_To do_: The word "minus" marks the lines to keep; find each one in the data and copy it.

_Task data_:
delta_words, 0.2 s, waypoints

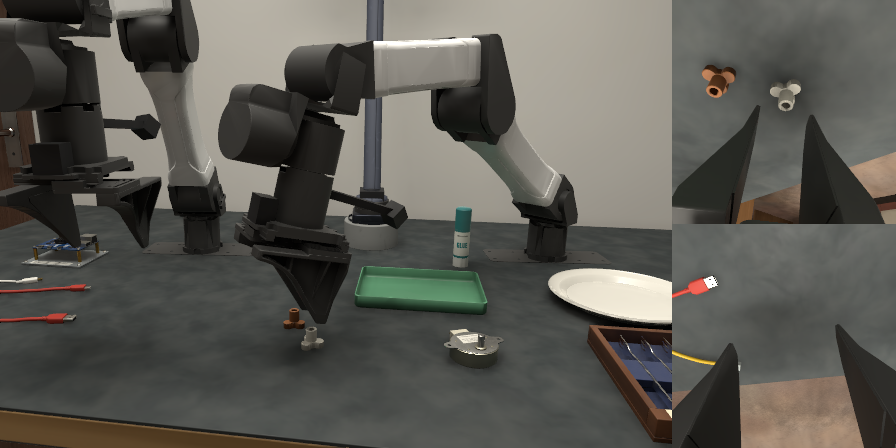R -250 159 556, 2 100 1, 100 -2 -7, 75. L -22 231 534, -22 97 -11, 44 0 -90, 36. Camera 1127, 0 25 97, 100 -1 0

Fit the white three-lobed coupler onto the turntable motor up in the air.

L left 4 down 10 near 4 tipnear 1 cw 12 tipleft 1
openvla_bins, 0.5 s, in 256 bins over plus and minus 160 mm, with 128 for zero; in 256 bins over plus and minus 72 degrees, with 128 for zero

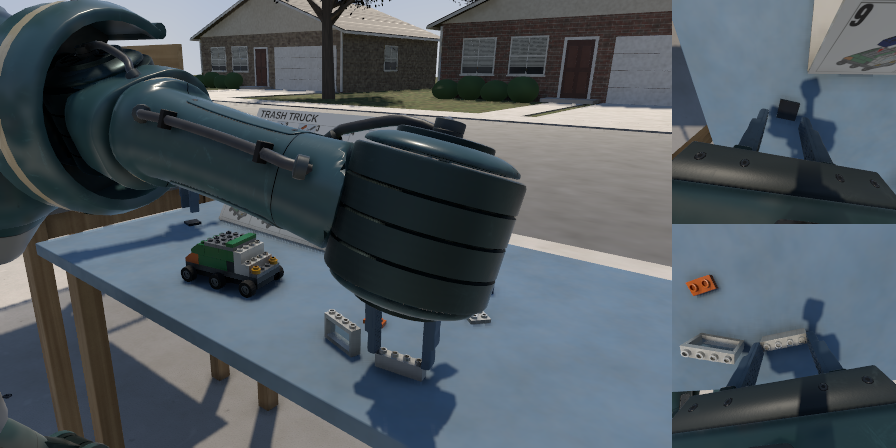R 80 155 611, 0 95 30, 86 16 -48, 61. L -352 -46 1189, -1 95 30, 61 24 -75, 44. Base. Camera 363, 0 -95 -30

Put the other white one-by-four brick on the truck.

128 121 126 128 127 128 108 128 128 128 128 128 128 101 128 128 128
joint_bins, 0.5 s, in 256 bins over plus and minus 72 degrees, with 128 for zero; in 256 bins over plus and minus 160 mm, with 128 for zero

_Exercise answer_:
openvla_bins, 0.5 s, in 256 bins over plus and minus 160 mm, with 128 for zero; in 256 bins over plus and minus 72 degrees, with 128 for zero
joint_bins, 0.5 s, in 256 bins over plus and minus 72 degrees, with 128 for zero; in 256 bins over plus and minus 160 mm, with 128 for zero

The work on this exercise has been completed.